4. Il est constant que Mme B a fait l'objet, par un jugement du tribunal de commerce de Grenoble en date du 5 janvier 2015, d'une interdiction de diriger, gérer, administrer ou contrôler directement ou indirectement toute entreprise commerciale ou artisanale, toute exploitation agricole et toute personne morale pour une durée de quinze ans en application des dispositions de l'article L. 653-8 du code de commerce. Si elle fait valoir que son ex-époux était le gérant de fait de la société, il ressort des pièces du dossier que Mme B était gérante de droit de la même société et que le tribunal de commerce de Grenoble l'a reconnue responsable, au même titre que son époux, de graves déficiences en matière de gestion de la société à responsabilité limitée CPM38. Si l'intéressée fait valoir que les faits sont anciens et demeurent isolés dès lors qu'elle n'a commis aucune nouvelle infraction depuis cette date, il ressort des pièces du dossier que ces faits, non dénués d'une certaine gravité, n'étaient pas exagérément anciens à la date de la décision attaquée. Par suite, eu égard au large pouvoir dont il dispose pour apprécier l'opportunité d'accorder ou non la nationalité française au ressortissant étranger qui la sollicite, le ministre, en se fondant sur ces faits pour ajourner la demande de l'intéressée, n'a pas commis d'erreur manifeste d'appréciation, nonobstant les circonstances selon lesquelles Mme B est mère d'un enfant souffrant d'un handicap, a depuis occupé le poste de chargé d'enseignement à l'université de Lyon ainsi que celui de surveillante dans des établissements scolaires et a procédé à ses déclarations d'impôt sur le revenu.

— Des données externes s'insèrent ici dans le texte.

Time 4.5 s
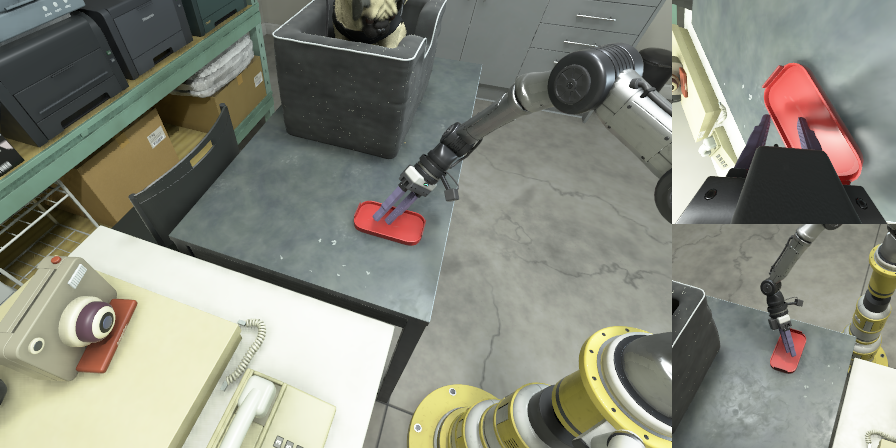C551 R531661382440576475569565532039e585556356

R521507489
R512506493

5. Il résulte de tout ce qui précède que la requête de Mme B doit être rejetée en toutes ses conclusions.

D É C I D E :

Article 1er : La requête de Mme B est rejetée.

Article 2 : Le présent jugement sera notifié à Mme A B et au ministre de l'intérieur et des outre-mer.

Délibéré après l'audience du 10 novembre 2023, à laquelle siégeaient :

Mme Allio-Rousseau, présidente,

Mme Frelaut, première conseillère,

Mme Benoist, conseillère.

Rendu public par mise à disposition au greffe le 1er décembre 2023.

La rapporteure,

L.-L. BENOISTLa présidente,

M.-P. ALLIO-ROUSSEAU

La greffière,

E. HAUBOIS La République mande et ordonne au ministre de l'intérieur et des outre-mer en ce qui le concerne ou à tous commissaires de justice à ce requis en ce qui concerne les voies de droit commun contre les parties privées, de pourvoir à l'exécution de la présente décision.